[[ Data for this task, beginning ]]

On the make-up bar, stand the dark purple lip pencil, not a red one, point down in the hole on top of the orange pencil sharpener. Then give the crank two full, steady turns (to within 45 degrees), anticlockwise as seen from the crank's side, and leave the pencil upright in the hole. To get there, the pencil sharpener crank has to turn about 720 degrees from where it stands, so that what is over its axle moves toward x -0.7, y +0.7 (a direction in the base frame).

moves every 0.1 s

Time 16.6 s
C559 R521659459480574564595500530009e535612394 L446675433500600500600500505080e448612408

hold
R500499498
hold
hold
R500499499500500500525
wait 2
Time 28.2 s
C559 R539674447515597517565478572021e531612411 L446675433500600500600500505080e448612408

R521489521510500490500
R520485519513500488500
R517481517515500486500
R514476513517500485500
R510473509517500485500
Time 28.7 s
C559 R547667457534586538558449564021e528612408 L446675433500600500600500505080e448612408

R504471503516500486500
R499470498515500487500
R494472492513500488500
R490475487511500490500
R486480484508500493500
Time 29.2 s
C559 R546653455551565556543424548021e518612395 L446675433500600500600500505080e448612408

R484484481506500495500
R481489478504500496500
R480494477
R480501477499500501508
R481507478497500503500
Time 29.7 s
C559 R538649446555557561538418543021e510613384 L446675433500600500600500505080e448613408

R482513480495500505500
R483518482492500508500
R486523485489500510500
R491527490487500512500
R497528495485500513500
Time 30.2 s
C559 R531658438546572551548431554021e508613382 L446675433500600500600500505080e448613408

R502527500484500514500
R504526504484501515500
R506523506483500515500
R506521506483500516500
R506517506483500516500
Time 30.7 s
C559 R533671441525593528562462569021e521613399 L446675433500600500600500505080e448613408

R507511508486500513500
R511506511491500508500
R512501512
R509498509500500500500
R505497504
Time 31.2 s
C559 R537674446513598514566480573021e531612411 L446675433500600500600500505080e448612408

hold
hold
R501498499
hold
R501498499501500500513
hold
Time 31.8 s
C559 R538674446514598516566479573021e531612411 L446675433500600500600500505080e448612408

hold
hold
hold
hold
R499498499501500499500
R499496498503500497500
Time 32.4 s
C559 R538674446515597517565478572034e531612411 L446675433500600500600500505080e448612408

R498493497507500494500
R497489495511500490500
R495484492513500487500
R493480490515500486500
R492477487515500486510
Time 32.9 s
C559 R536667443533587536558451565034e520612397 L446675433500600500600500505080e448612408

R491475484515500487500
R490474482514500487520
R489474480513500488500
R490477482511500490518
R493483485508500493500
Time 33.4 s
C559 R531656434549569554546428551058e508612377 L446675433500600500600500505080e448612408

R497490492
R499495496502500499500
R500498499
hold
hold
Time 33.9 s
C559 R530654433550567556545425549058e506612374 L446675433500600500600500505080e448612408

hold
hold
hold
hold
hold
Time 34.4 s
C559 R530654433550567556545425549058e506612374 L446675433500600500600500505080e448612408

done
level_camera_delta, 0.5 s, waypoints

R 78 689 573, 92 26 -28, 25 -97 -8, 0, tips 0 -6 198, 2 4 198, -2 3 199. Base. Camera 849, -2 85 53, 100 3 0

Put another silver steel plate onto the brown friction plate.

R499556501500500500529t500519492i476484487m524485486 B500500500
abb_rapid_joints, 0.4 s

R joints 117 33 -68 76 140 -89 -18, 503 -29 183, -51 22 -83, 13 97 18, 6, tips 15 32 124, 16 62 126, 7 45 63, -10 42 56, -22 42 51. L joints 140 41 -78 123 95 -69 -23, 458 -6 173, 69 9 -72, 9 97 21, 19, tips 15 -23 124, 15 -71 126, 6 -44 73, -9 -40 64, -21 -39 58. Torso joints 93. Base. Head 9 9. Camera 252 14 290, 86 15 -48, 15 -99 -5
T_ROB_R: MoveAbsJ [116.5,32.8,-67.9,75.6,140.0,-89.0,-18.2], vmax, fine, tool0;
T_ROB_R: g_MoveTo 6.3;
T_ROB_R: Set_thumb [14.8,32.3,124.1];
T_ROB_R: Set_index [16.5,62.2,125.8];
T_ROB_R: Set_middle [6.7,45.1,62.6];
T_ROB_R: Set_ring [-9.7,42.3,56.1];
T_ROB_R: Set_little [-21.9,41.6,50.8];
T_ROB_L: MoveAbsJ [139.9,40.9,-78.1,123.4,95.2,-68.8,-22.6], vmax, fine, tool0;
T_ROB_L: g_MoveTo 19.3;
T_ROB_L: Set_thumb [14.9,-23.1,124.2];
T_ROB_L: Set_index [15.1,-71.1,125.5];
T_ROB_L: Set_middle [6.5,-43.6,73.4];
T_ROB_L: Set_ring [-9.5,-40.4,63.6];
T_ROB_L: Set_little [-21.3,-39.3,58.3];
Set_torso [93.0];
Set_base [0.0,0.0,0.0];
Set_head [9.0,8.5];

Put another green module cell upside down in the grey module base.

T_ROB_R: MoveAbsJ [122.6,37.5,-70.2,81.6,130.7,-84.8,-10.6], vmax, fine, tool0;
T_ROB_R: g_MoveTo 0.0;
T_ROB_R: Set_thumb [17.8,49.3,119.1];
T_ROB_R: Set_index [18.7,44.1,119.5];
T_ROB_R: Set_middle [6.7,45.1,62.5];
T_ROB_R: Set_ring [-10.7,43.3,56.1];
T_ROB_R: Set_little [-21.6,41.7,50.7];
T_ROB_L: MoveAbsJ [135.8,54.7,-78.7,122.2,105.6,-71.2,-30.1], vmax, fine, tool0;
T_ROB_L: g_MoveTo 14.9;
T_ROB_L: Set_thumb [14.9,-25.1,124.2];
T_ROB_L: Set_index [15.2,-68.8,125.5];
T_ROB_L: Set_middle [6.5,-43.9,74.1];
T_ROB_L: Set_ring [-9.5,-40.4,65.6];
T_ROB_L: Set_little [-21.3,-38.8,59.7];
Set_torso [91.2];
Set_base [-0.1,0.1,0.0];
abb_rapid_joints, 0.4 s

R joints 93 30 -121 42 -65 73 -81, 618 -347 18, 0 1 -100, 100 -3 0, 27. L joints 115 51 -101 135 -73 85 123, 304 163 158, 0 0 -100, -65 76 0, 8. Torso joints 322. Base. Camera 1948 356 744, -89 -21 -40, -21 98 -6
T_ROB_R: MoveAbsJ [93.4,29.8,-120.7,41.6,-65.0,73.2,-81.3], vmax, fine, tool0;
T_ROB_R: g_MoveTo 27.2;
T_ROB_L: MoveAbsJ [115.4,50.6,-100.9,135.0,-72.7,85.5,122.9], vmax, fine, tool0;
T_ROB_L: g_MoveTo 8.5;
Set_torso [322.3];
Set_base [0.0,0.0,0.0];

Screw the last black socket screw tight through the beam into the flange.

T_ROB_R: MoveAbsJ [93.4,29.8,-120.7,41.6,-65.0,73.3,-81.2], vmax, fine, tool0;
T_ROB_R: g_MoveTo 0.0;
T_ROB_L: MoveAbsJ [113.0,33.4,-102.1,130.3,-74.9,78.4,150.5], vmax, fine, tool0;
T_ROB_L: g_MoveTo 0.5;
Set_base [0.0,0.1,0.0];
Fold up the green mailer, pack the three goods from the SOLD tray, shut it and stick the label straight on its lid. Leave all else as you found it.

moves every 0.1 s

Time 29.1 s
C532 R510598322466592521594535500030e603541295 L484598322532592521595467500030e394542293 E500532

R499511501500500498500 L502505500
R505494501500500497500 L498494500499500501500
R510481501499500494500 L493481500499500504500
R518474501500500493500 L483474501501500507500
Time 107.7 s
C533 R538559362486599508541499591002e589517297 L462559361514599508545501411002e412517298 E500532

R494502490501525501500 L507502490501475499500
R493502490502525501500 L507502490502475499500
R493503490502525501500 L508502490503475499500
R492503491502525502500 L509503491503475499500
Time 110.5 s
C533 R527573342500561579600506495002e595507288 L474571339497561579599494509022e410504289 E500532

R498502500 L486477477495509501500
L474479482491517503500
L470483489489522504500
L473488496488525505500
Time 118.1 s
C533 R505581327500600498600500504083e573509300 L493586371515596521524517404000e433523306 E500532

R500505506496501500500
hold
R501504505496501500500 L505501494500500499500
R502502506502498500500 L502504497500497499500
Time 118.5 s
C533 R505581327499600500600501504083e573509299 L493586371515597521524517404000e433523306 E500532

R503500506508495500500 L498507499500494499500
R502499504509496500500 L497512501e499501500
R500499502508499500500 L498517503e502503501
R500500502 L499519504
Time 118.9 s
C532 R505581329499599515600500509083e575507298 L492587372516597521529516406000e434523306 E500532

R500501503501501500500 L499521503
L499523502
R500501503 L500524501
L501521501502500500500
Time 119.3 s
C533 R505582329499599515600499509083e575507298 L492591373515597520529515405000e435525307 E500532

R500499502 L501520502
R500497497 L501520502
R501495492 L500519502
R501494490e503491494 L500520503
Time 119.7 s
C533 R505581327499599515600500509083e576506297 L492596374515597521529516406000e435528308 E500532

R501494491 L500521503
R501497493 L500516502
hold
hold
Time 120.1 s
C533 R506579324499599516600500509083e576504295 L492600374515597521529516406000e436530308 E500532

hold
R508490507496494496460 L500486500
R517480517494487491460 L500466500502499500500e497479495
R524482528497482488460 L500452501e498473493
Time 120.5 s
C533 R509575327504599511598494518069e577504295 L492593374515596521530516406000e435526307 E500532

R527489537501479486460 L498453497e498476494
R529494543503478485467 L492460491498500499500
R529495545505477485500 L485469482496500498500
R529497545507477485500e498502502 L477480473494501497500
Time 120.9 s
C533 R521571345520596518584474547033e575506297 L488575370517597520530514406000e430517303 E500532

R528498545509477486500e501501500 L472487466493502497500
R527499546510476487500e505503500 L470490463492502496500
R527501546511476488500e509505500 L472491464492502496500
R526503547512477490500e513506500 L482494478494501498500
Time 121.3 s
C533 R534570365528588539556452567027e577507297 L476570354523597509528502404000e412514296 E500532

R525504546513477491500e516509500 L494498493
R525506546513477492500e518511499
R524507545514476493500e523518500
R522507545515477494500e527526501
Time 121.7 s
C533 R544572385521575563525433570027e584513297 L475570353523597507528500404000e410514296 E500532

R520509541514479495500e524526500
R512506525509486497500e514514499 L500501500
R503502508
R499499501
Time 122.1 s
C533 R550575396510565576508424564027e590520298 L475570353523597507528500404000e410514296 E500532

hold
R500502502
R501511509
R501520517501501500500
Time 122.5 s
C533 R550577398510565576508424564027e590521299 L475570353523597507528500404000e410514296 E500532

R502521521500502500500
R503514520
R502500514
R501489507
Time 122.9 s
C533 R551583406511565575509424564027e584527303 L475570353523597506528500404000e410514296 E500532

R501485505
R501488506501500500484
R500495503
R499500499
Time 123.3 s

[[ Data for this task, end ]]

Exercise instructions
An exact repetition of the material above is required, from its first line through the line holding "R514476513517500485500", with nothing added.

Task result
On the make-up bar, stand the dark purple lip pencil, not a red one, point down in the hole on top of the orange pencil sharpener. Then give the crank two full, steady turns (to within 45 degrees), anticlockwise as seen from the crank's side, and leave the pencil upright in the hole. To get there, the pencil sharpener crank has to turn about 720 degrees from where it stands, so that what is over its axle moves toward x -0.7, y +0.7 (a direction in the base frame).

moves every 0.1 s

Time 16.6 s
C559 R521659459480574564595500530009e535612394 L446675433500600500600500505080e448612408

hold
R500499498
hold
hold
R500499499500500500525
wait 2
Time 28.2 s
C559 R539674447515597517565478572021e531612411 L446675433500600500600500505080e448612408

R521489521510500490500
R520485519513500488500
R517481517515500486500
R514476513517500485500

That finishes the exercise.